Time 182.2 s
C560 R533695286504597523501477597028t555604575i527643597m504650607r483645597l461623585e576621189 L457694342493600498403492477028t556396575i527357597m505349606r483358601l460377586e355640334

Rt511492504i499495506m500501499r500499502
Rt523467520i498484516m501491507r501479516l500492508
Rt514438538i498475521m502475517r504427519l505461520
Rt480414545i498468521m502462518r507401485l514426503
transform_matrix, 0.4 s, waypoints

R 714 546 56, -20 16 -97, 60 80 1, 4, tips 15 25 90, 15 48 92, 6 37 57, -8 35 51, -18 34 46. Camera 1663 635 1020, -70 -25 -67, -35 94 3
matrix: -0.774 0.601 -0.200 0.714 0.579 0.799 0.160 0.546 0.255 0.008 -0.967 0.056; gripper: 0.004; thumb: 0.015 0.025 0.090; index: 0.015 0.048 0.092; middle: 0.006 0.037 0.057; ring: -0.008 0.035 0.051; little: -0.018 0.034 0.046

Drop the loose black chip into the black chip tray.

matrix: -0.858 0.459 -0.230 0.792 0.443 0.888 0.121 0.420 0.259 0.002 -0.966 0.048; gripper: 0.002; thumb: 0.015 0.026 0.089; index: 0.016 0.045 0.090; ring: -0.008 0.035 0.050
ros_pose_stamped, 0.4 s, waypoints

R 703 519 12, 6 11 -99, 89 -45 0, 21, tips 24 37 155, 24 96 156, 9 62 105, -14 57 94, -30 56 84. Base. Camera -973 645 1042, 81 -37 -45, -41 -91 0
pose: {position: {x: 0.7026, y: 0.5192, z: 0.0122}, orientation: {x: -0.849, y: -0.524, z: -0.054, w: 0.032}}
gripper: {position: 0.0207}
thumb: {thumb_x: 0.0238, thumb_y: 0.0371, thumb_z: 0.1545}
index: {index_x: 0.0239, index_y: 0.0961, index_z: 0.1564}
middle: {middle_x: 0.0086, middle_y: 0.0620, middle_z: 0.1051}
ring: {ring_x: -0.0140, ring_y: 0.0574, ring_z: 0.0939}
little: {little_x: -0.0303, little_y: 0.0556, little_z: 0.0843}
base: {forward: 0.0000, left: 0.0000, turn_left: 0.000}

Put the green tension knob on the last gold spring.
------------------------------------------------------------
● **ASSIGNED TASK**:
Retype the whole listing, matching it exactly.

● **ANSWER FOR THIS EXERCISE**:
Time 182.2 s
C560 R533695286504597523501477597028t555604575i527643597m504650607r483645597l461623585e576621189 L457694342493600498403492477028t556396575i527357597m505349606r483358601l460377586e355640334

Rt511492504i499495506m500501499r500499502
Rt523467520i498484516m501491507r501479516l500492508
Rt514438538i498475521m502475517r504427519l505461520
Rt480414545i498468521m502462518r507401485l514426503
transform_matrix, 0.4 s, waypoints

R 714 546 56, -20 16 -97, 60 80 1, 4, tips 15 25 90, 15 48 92, 6 37 57, -8 35 51, -18 34 46. Camera 1663 635 1020, -70 -25 -67, -35 94 3
matrix: -0.774 0.601 -0.200 0.714 0.579 0.799 0.160 0.546 0.255 0.008 -0.967 0.056; gripper: 0.004; thumb: 0.015 0.025 0.090; index: 0.015 0.048 0.092; middle: 0.006 0.037 0.057; ring: -0.008 0.035 0.051; little: -0.018 0.034 0.046

Drop the loose black chip into the black chip tray.

matrix: -0.858 0.459 -0.230 0.792 0.443 0.888 0.121 0.420 0.259 0.002 -0.966 0.048; gripper: 0.002; thumb: 0.015 0.026 0.089; index: 0.016 0.045 0.090; ring: -0.008 0.035 0.050
ros_pose_stamped, 0.4 s, waypoints

R 703 519 12, 6 11 -99, 89 -45 0, 21, tips 24 37 155, 24 96 156, 9 62 105, -14 57 94, -30 56 84. Base. Camera -973 645 1042, 81 -37 -45, -41 -91 0
pose: {position: {x: 0.7026, y: 0.5192, z: 0.0122}, orientation: {x: -0.849, y: -0.524, z: -0.054, w: 0.032}}
gripper: {position: 0.0207}
thumb: {thumb_x: 0.0238, thumb_y: 0.0371, thumb_z: 0.1545}
index: {index_x: 0.0239, index_y: 0.0961, index_z: 0.1564}
middle: {middle_x: 0.0086, middle_y: 0.0620, middle_z: 0.1051}
ring: {ring_x: -0.0140, ring_y: 0.0574, ring_z: 0.0939}
little: {little_x: -0.0303, little_y: 0.0556, little_z: 0.0843}
base: {forward: 0.0000, left: 0.0000, turn_left: 0.000}

Put the green tension knob on the last gold spring.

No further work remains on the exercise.